According to insiders, the cracks began long before the cameras stopped rolling. Rawlings, obsessed with deadlines and network pressure, allegedly pushed for faster, flashier builds while Kaufman — a perfectionist — demanded months of fine-tuning. The result was chaos: arguments that left crew members walking off set, shouting matches that had to be edited out, and one rumored altercation that ended with a shattered windshield and a broken friendship.

By the time Kaufman announced his departure in 2017, the tension had reached a boiling point. But Rawlings now claims there’s more to the story — that Kaufman had been working on a secret side project with a rival shop, a project Rawlings calls “the ultimate betrayal.”
🔥 “We were brothers,” Rawlings said, his voice cracking. “And he used that bond to build something behind my back.”
After Kaufman’s exit, Gas Monkey Garage spiraled into disarray. Multiple key team members followed him out the door, and rumors of a lawsuit over design rights and stolen concepts began to swirl. The network, desperate to save the show, reportedly offered Kaufman a massive deal to return — but he refused.

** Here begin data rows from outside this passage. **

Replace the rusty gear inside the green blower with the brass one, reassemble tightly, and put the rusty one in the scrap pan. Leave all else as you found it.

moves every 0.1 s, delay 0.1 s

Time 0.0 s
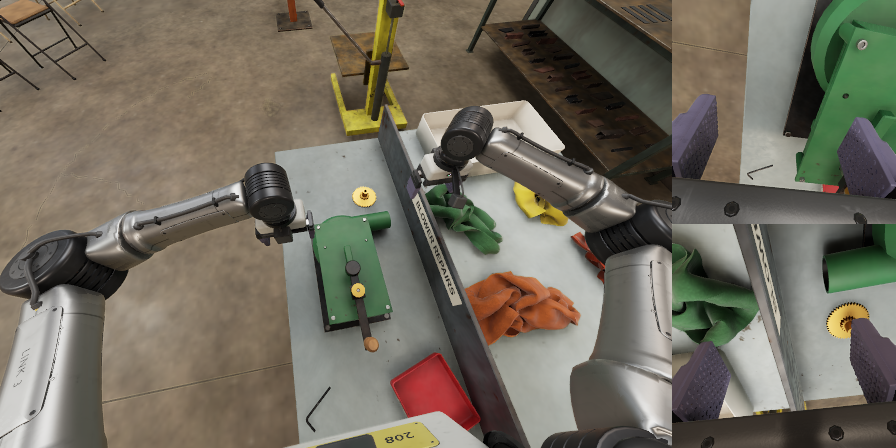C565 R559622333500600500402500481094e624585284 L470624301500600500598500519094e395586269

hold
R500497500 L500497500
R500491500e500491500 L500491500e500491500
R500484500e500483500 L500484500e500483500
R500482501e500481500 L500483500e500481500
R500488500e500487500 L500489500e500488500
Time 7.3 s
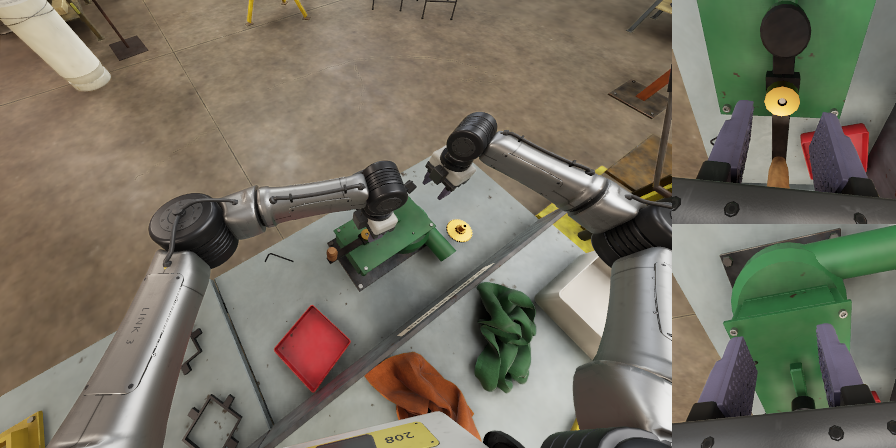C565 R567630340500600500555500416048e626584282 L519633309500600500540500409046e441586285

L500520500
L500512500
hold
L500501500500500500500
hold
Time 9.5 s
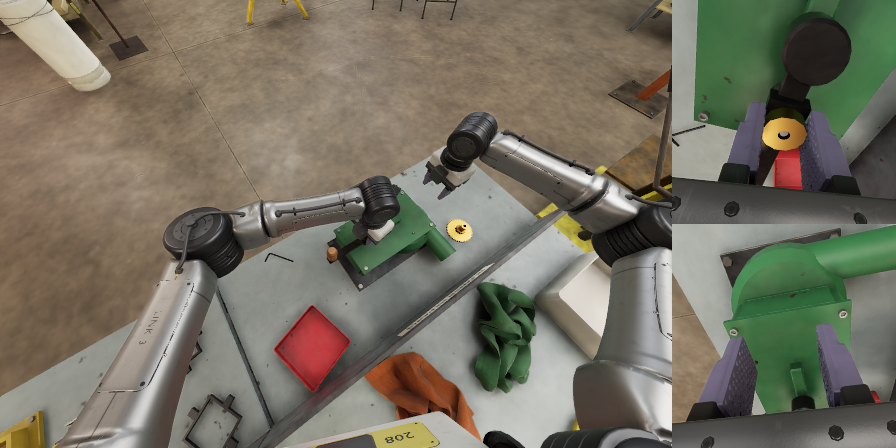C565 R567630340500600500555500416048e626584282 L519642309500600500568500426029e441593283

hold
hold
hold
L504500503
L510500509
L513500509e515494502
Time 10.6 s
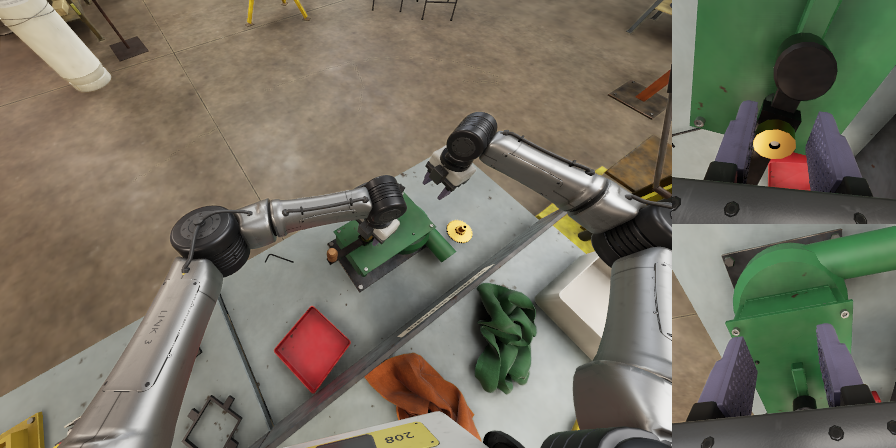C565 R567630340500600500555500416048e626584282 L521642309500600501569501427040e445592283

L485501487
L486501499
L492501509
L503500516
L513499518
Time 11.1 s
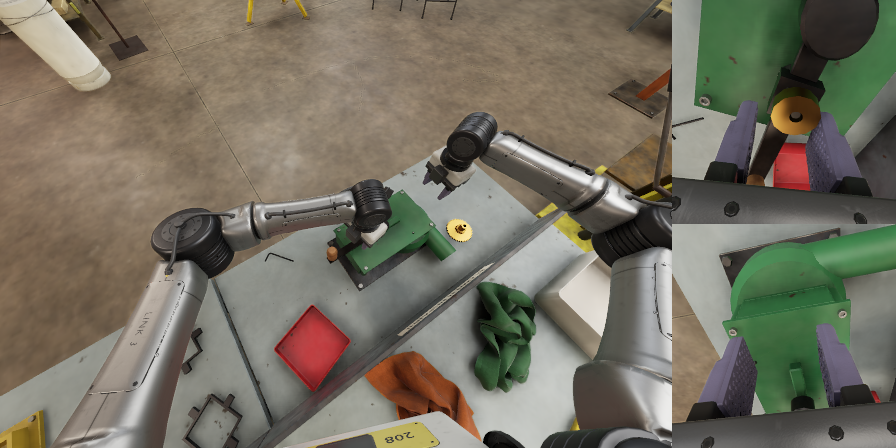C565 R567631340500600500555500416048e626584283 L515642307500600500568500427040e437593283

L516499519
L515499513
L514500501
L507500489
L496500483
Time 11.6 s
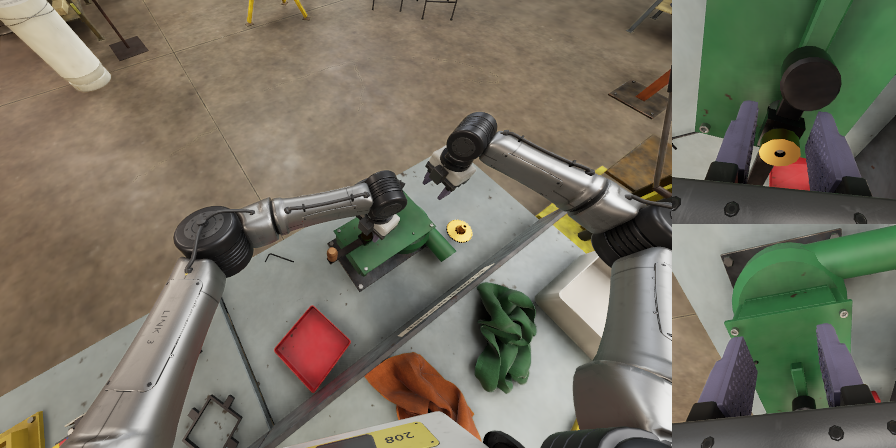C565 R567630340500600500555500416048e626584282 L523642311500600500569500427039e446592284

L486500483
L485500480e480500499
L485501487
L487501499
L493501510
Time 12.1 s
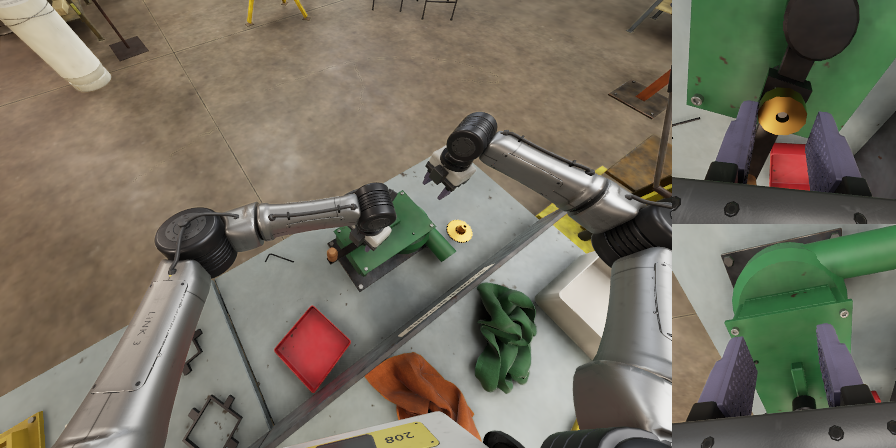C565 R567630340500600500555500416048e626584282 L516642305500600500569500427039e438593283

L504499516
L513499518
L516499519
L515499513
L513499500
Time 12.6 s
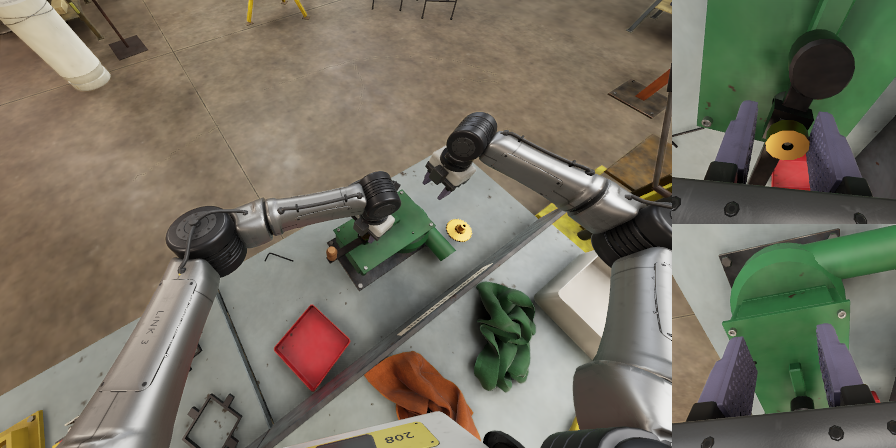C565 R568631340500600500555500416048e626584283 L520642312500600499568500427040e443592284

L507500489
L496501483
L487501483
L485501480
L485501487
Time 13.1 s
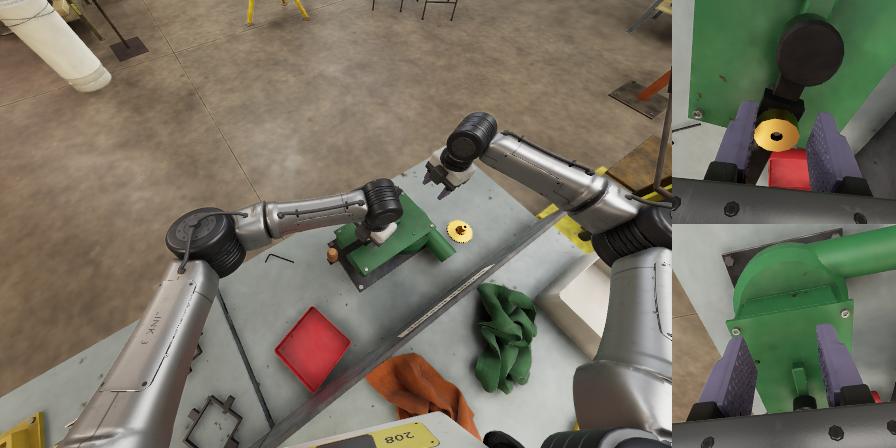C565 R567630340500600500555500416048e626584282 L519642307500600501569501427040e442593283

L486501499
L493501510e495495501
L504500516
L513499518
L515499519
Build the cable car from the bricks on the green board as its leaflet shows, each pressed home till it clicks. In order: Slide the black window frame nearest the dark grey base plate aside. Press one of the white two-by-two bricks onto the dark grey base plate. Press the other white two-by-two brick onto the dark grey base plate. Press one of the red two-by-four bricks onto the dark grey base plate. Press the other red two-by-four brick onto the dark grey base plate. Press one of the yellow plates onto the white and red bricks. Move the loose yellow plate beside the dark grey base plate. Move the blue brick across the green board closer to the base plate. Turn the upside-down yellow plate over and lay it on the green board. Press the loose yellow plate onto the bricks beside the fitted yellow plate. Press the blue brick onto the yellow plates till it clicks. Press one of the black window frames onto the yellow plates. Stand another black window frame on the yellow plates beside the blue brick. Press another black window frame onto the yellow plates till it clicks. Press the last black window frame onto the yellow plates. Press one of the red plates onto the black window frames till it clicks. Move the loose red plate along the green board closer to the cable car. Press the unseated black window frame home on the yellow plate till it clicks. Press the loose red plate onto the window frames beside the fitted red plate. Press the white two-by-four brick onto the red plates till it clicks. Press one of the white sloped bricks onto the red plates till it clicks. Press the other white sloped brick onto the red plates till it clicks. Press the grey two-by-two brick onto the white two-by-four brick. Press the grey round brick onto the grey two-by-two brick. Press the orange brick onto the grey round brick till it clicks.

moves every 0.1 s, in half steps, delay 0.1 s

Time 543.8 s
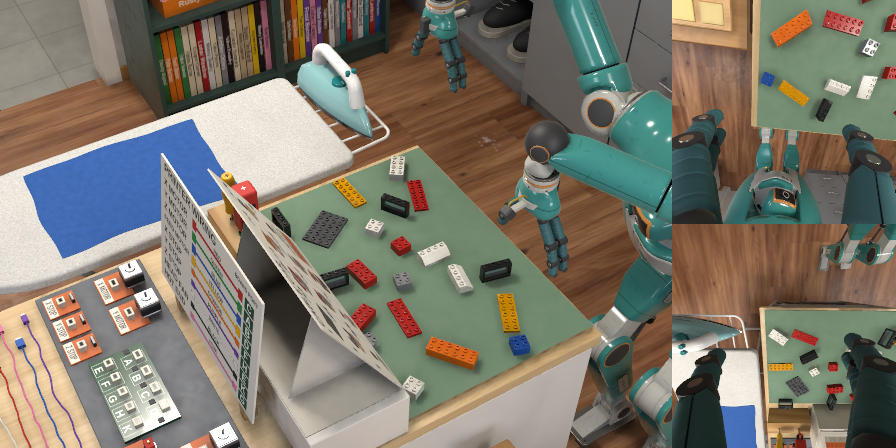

In a twist that shocked fans, Richard later revealed that one of Aaron’s final builds — a ᵴtriƥped-down Mustang prototype — vanished before production wrapped. It’s never been found. Some claim it was destroyed; others believe it was hidden away in a private collection, a final “screw you” from Kaufman to the empire he helped build.
Today, Richard Rawlings calls their relationship “the greatest triumph and tragedy” of his career. “Aaron was the best builder I’ve ever known,” he admits. “But in the end, genius can burn hotter than friendship — and when it does, it leaves nothing but ashes.”